Hash tables, unlike INI files, are stored completely in memory and are never written to disk (unless the /hsave command is used), making them much faster when it comes to storing and retrieving information. The performance gain is much more obvious with a large amount of item/data pairs.

Note: Because hash tables are only in memory, it must be saved to a disk file using /hsave if mIRC needs to have the hashtable in memory after an exit then restart. You can reload the table from a file after mIRC restarts.

Creating a table

A hash table must be created before you can work with it. This also applies to loading a hash table from a file. To create a table you need to use the /hmake command. The syntax is:

hmake <table_name>
hmake <table_name> <buckets>
;hmake also have an -s switch which prints debug info

If you don't specify the number of buckets (or "slots"), the default is used, which is 101. If you do specify the number of buckets from 1-10000, for any number greater than 1 which is not prime, mIRC increases the number of buckets to be the next greater prime from 3-10007. Which is why the default 100 uses 101 bucket. Assuming that you are going to look up a specific item by name using $hget, then generally speaking the number of buckets should be decided based on the following equation:

Equation buckets equals StartFraction number of items that will be used Over 0.78 EndFraction

For example: a table with 101 buckets is optimal for 79 items. For 1000 items, 1282 buckets is best (which mIRC increases to the prime 1283). Note: The maximum valid number for the buckets parameter is 10000, which mIRC increases to the next available prime number, 10007.

Or to put this another way, the optimum number of buckets is 1.282x the number of items you are going to store in the hash table.

Note: See the notes at the bottom of the page for explanation why it can be helpful for buckets to be greater than the number of items in the table.

Adding Items

The /hadd command is used to add an item/data pair to the table. The syntax is:

hadd <table_name> <item> <data>
or
hadd -b <table_name> <item> <&bvar>
An item can be added to the table with null data:
hadd <table_name> <item>
If it's possible the table is not yet created, use the -m switch, which creates the table if it doesn't exist
hadd -m <table_name> <item>

Let's consider a table of favorite colors:

/hadd -sm100 colors Mary Green
/hadd -s colors John Blue
/hadd -s colors Lisa Red
/hadd -s colors Gary Orange

The -s switch is needed to "show" the action, otherwise these commands are silent.
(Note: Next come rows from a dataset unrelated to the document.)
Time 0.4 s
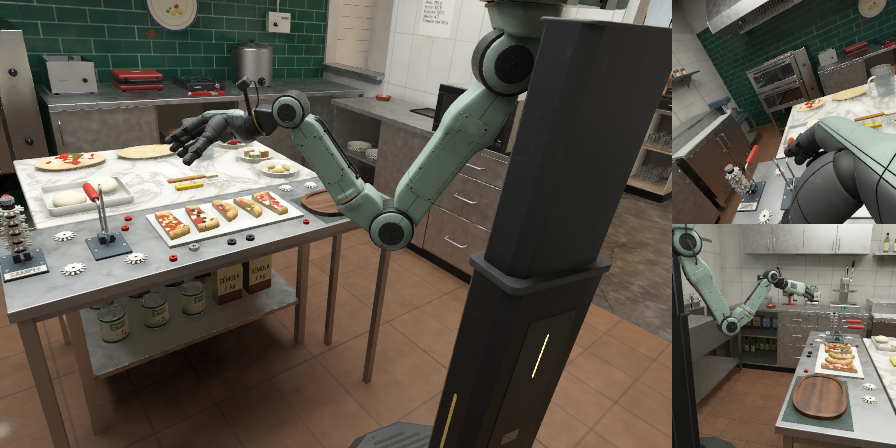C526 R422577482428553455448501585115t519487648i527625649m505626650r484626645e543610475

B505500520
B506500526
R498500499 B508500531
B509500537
The code above will produce the following result:

* Made hash table 'colors' (101)
* Added item 'Mary' to hash table 'colors'
* Added item 'John' to hash table 'colors'
* Added item 'Lisa' to hash table 'colors'
* Added item 'Gary' to hash table 'colors'
"Colors" Hash Table
Item Data
Mary Green
John Blue
Lisa Red
Gary Orange

If you add an item name which already exists in the table, the new data replaces the existing item's data.

/hadd Colors Gary Yellow

This updates the Colors table, changing the item 'Gary' to contain the data 'Yellow' instead of 'Orange'.

Value retrieval

To get a data value associated with a given item we will use the $hget identifier which has the following syntax:

$hget(<table_name>, <item>)

For example, if we were to check what is Mary's favorite color from our table; we will use the following piece of code:

//echo -a Mary's favorite color is $hget(colors, Mary)
;Mary's favorite color is Green

The $hget identifier can also be used to check if a table exists using the following syntax:

$hget(<table_name>)
; returns $null if the table does not exist
If the table does exist, returns N for the Nth existing table

Note: If $hget(colors) returns 2 indicating colors is the 2nd table, deleting the 1st table causes this command to return 1.
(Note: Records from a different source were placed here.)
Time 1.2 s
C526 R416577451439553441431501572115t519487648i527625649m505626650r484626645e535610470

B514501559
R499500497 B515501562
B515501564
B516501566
Iterating Over a Hash Table

The $hget identifier can be used to iterate over the hash table. The syntax is:

; Total Number of items in the table:
$hget(<table_name>, 0).item
; Get the Nth Item
$hget(<table_name>, <Nth>).item
; Get the value associated with the Nth Item
$hget(<table_name>, <Nth>).data

Note: Iterating over a hash table like this is an inefficient way to retrieve values and items. See the explanation below for why mIRC will iterate over the hash table for every $hget - so the time required per lookup will increase linearly with the table size and the time for the script to iterate over the entire hash table will be proportional to the square of the table size. If it is possible to do so, then it's best to get a value using its item name.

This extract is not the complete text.